Até quando a Amazônia resistirá? Eis a questão central que preocupa principalmente os moradores dos vários estados da região Norte do país. Principalmente, em conseqüência da abertura de estradas, da mineração desenfreada, do desmatamento galopante e da urbanização contínua. Uma corrente de cientistas sustenta que a Amazônia poderá se transformar numa grande savana, de vegetação bem mais seca e rasteira, como o cerrado, e pode até virar um deserto. Parece ficção, mas não é. Vejam o destino da mata atlântica brasileira que no passado tinha dimensões continentais, ocupando toda a faixa litorânea do país, e hoje está reduzida a menos de 8% do seu tamanho original.
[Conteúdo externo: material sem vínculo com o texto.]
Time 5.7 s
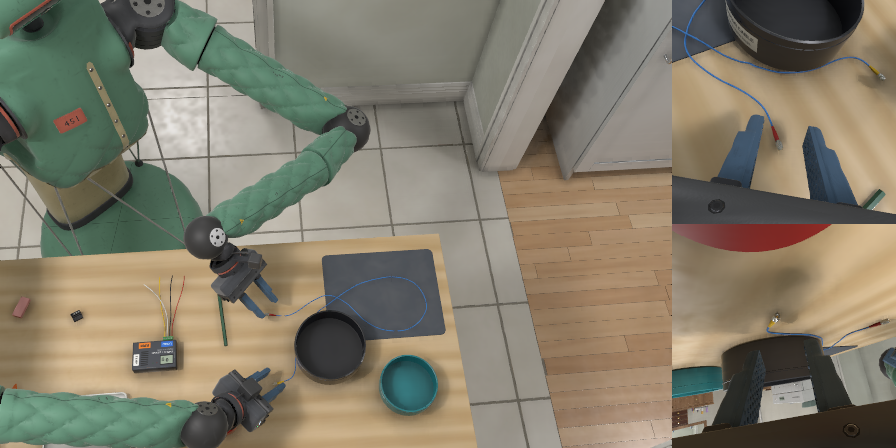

Estima-se que as rodovias, estradas secundárias e ramais de acesso a povoados amazônicos construídos até o momento foram responsáveis pelo desmatamento de 250 mil quilômetros quadrados de floresta – mais do que uma década de derrubada de árvores na região, considerando as taxas anuais. As rodovias desenham o mapa da região. Além da atividade dos madeireiros e o aumento das pastagens, outro fator que perturba é o avanço da monocultura da soja e algodão na borda da floresta. Pois o cultivo da soja atrai estradas. E quanto mais estradas, mais migrantes chegam para queimar e cortar árvores.
Banco de dados
Todavia, ainda há soluções. O elenco de reflexões e ações inclui uma maior presença do poder público, mobilização social e valorização econômica da floresta em pé. O livro de Sérgio Adeodato apresenta uma série de propostas fundamentais que devem ser adotadas a curto e médio prazo: implementar com maior ênfase o Plano Nacional de Combate ao Desmatamento e regularizar a posse da terra, a taxação de impostos pesados para as atividades econômicas destrutivas, corte de incentivos fiscais, restrições para a abertura de novas estradas e a exigência de relatórios ambientais prévios para projetos de alternativos de emprego e o zoneamento agro-ecológico com definição sobre os vários usos do território pelos estados e municípios.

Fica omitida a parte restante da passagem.